Bueno, J.M., Herreros, E., Angulo-Barturen, I., Ferrer, S., Fiandor, J.M., Gamo, F.J., Gargallo-Viola, D., Derimanov, G. (2012) Exploration of 4(1H)-pyridones as a novel family of potent antimalarial inhibitors of the plasmodial cytochrome bc₁. Future Med Chem. 4(18), 2311-2323.

Guidelines for the prevention and treatment of opportunistic infections in adults and adolescents with HIV. Clinicalinfo. Available from: https://clinicalinfo.hiv.gov/en/guidelines/adult-and-adolescent-opportunistic-infection/whats-new-guidelines.

Kessl, J.J., Meshnick, S.R. and Trumpower, B.L. (2007) Modeling the molecular basis of atovaquone resistance in parasites and pathogenic fungi. Trends in Parasitology. 23(10), 494-501.

Mather, M.W., Darrouzet, E., Valkova-Valchanova, M., Cooley, J.W., McIntosh, M.T., Daldal, F., Vaidya, A.B. (2005) Uncovering the molecular mode of action of the antimalarial drug atovaquone using a bacterial system. Journal of Biological Chemistry. 280(29), 27458-27465.
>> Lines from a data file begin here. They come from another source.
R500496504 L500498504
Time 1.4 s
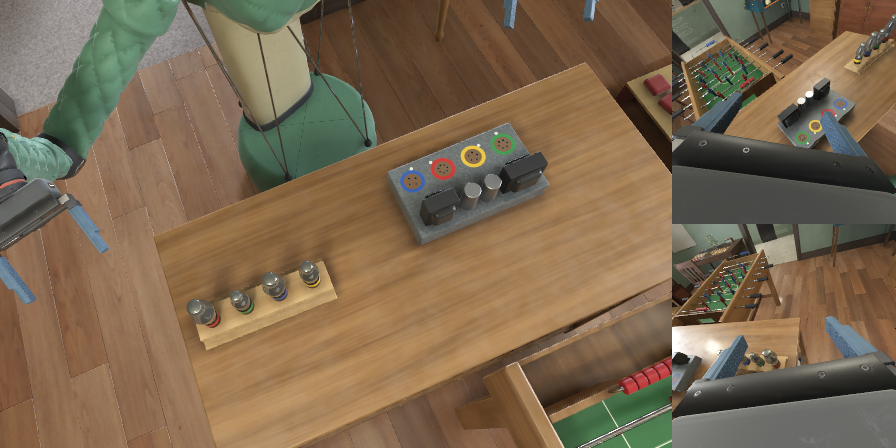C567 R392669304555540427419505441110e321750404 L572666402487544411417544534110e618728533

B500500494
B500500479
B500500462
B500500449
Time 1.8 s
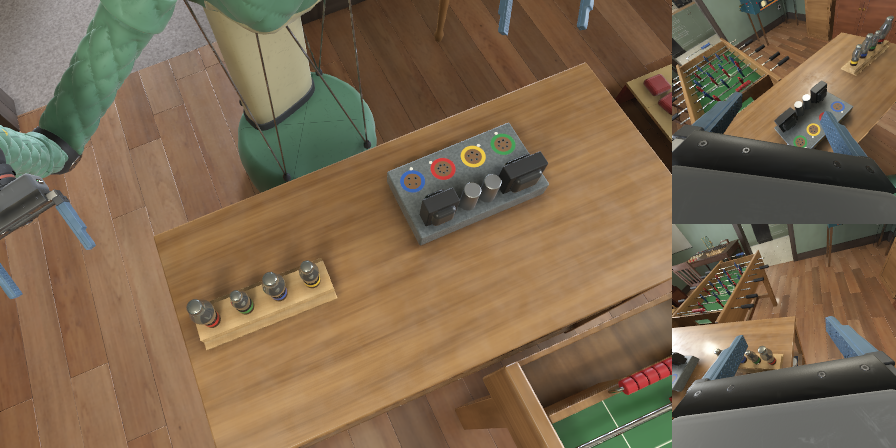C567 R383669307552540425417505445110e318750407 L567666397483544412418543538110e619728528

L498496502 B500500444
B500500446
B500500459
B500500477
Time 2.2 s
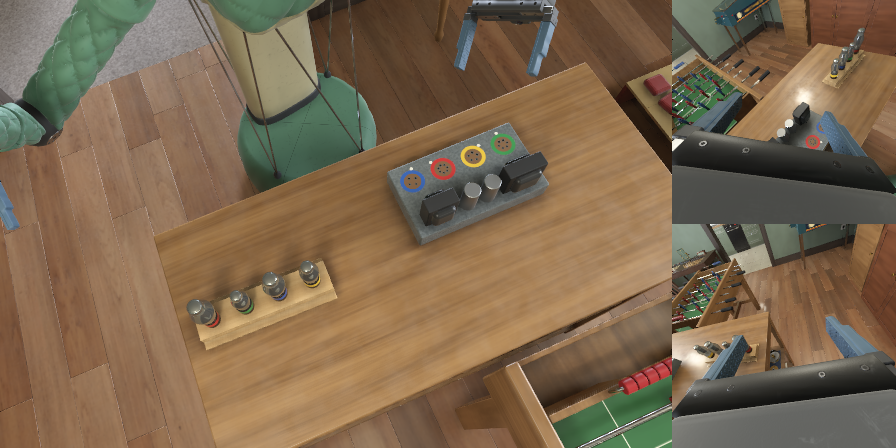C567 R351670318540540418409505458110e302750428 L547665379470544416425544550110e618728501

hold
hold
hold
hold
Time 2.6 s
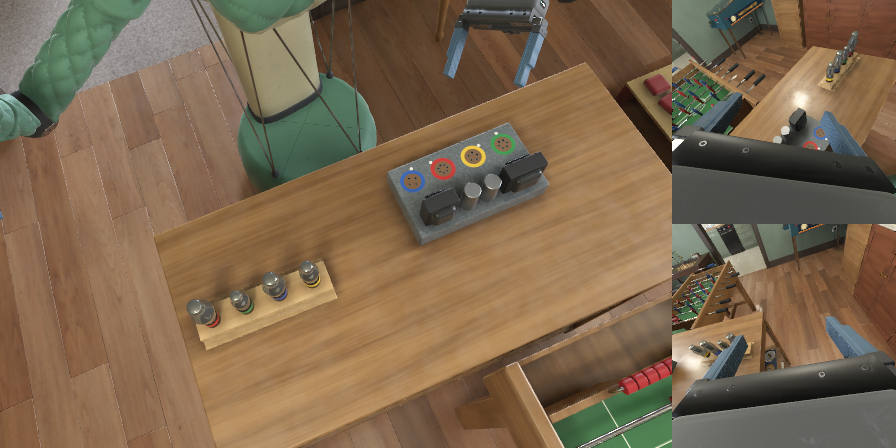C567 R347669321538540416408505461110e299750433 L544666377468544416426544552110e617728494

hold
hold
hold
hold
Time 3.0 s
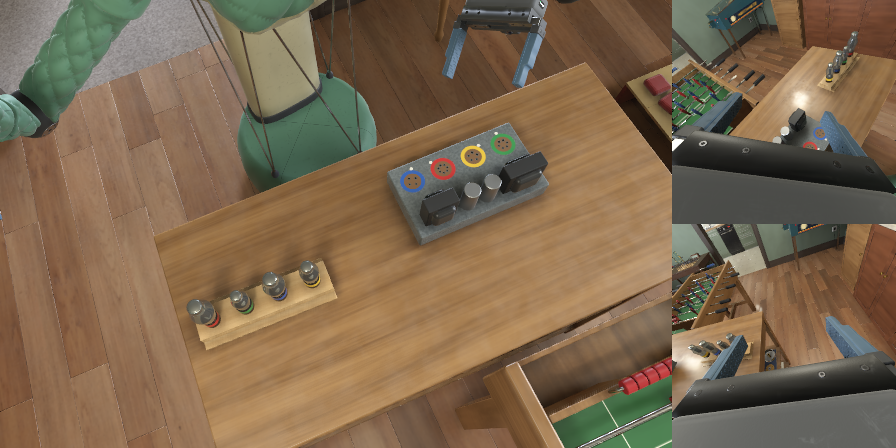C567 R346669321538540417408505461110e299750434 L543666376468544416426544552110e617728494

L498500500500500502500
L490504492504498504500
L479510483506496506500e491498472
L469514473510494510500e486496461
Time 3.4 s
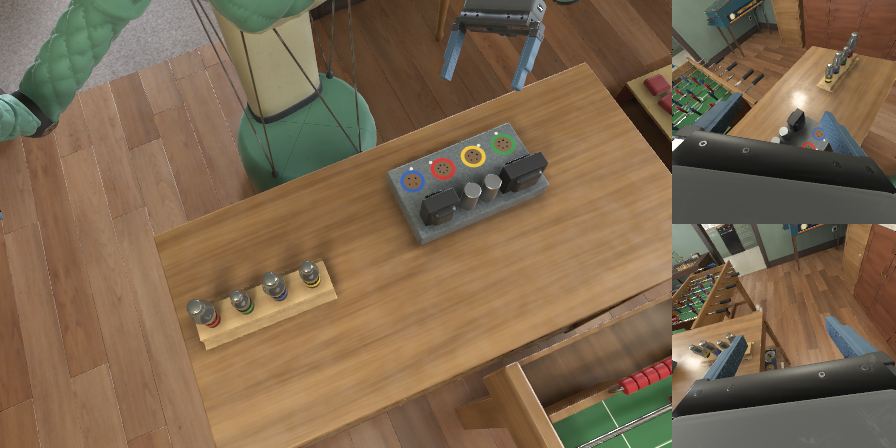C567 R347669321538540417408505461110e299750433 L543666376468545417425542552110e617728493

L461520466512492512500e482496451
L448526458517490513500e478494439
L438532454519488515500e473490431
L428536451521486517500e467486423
National Guidelines for The Prevention of Malaria, South Africa (2018). Department of health. Republic of South Africa. Available from: https://www.nicd.ac.za/wp-content/uploads/2019/03/National-Guidelines-for-prevention-of-Malaria_updated-08012019-1.pdf

Nixon, G.L., Moss, D.M., Shone, A.E. et al. (2013) Antimalarial pharmacology and therapeutics of atovaquone. Journal of Antimicrobial Chemotherapy. 68(5), 977-985.
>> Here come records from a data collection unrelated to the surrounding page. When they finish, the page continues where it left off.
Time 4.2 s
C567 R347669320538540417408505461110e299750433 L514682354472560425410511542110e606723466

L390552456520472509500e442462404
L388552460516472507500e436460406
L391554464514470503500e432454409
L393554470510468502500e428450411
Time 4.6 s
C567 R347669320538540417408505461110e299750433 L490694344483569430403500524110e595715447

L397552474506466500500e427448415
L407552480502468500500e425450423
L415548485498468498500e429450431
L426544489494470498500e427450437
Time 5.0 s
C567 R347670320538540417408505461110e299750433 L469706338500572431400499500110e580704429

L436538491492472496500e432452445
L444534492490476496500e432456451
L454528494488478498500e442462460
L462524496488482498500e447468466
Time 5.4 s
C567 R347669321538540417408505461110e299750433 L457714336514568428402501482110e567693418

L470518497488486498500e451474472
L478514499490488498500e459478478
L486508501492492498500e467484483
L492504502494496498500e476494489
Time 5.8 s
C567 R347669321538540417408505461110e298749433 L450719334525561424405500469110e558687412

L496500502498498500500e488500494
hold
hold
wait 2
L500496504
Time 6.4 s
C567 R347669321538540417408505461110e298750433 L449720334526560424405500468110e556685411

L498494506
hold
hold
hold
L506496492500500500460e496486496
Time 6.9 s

Rossiter, D. (2020) Chapter P: Antiparasitic products. In South African Medicines Formulary, 13th Edition. South African Medical Association, Pretoria.

Srivastava, I. K. and Vaidya, A. B. (1999) A mechanism for the synergistic antimalarial action of atovaquone and proguanil. Antimicrobial Agents and Chemotherapy. 43(6), 1334-1339.